В прихожей Носиков громоздилась старая обувь – последний реликт былой скудости, зато все остальное действительно потрясало, блеском, треском и отражением этого блеска и треска в зеркальных потолках. Носик был в застиранном, вытянутом свитере – тоже старая реликтовая привычка дома ходить лишь бы как – и щебетал что-то своим металлическим жестким голосом, а жена Носика подала на журнальный столик кофе и печенье. При этом ее лицо выражало одновременно два довольно противоречивых чувства – недовольство от появления Цыплаковой и в то же время нескрываемое ее над ней торжество. Впрочем, Цыплакова была не из тех, кто дает над собой торжествовать. Она удобно расположилась в кресле, положила ногу на ногу с таким расчетом, чтобы из разреза юбки выразительно, но не навязчиво выглядывало круглое, мясистое колено (расчет себя оправдал, Носик на это колено все поглядывал), и отпустила несколько снисходительных комплиментов по поводу обстановки – да, симпатично, да, впечатляет, напоминает один отель не то в Испании, не то в Италии, какой именно, трудно вспомнить, в памяти они все слились…
Жена Носика это проглотила молча, стерпела, только лицо чуть напряглось.

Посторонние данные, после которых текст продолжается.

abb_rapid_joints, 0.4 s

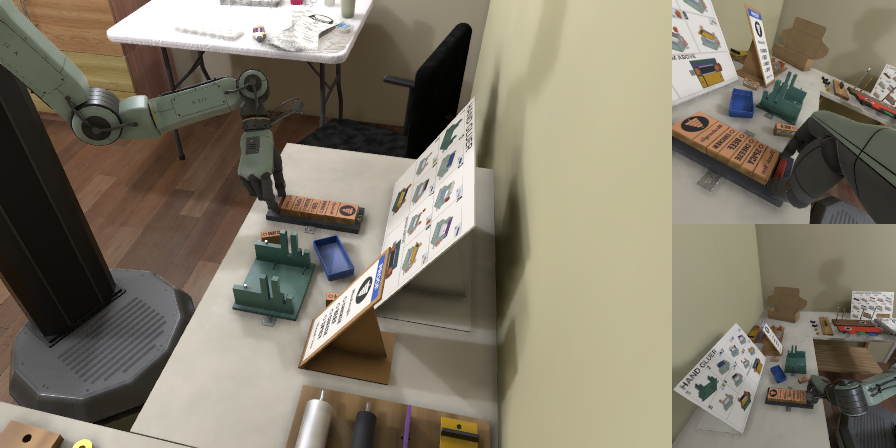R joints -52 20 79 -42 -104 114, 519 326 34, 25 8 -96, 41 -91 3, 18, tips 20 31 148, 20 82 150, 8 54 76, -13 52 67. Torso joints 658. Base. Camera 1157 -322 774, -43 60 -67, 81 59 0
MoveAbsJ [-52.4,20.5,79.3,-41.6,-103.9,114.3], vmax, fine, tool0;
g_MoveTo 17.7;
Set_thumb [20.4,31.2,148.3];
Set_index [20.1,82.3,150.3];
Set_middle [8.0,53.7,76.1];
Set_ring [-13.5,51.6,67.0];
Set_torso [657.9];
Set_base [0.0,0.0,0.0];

Потом заговорили о Забелиной, и тут уже все сошлись и объединились в едином порыве – надо жить по средствам, нечего заглядывать в чужую тарелку. Кто и что ей должен? Вспомнили, как когда-то, еще в институте, она вечно стреляла сигареты. То у одного, то у другого. Никогда не покупала сама.
- Она всегда была такой, - жестко подвела итог жена Носика. – Почему тогда мы должны? Мы ничего не должны.
Вроде бы дела были сделаны – квартиру Цыплакова посмотрела, в отношении Забелиной позиция укрепилась, оставалось еще одно, самое… Она долго тянула время, топталась в прихожей, поддерживала разговор, словом, ждала момент… Где-то в глубине квартиры зазвонил телефон и порядком уставшая от Цыплаковой жена Носика помахала ручкой, сказала «пока» и вышла.
- Ну, я пойду… - потеплевшим голосом сказала Цыплакова и вильнула бедром в сторону Носика. Об острый бок Носика ее бедро чуть не порезалось, но Носик что-то сообразил, ее призыв был подхвачен…
- В четверг, - прошептал Носик поспешно, как будто только этого и ждал. – «Космос.» Номер четыре. В шесть.
Цыплакова возвращалась домой, как под хмельком.
«Ну, паскудник! Ну, сволочь! – думала она о Носике. – Номер! В «Космосе»! Ну, дрянь!»
Если уж честно, для этого она к Носикам и ходила, да, для этого… После черной измены Цыплакова, хоть, вроде, все и наладилось, Цыплакова места себе не находила. Душа ее ныла, томилась и даже как-то усыхала. И мрак, и холод вселенский обступали ее душу, и все удушливей с каждым новым днем и со всех сторон. Не старой она была еще, совсем не старой и довольно привлекательной, но чувствовала себя как бы столетней, не нужной никому, отжившей, отцветшей, преданной. И тут одна давняя, дальняя подруга, совсем дальняя, хорошо, что дальняя, с близкими откровенничать опасно, так вот та, дальняя, сказала – сама измени, тогда отпустит. Но с кем? И Цыплакова вспомнила про Носика, который всегда питал к ней особо плотские чувства и при виде ее не мог удержаться, чтобы не ущипнуть за бок. Такая измена была бы вдвое слаще, потому что Цыплаков Носика терпеть не мог.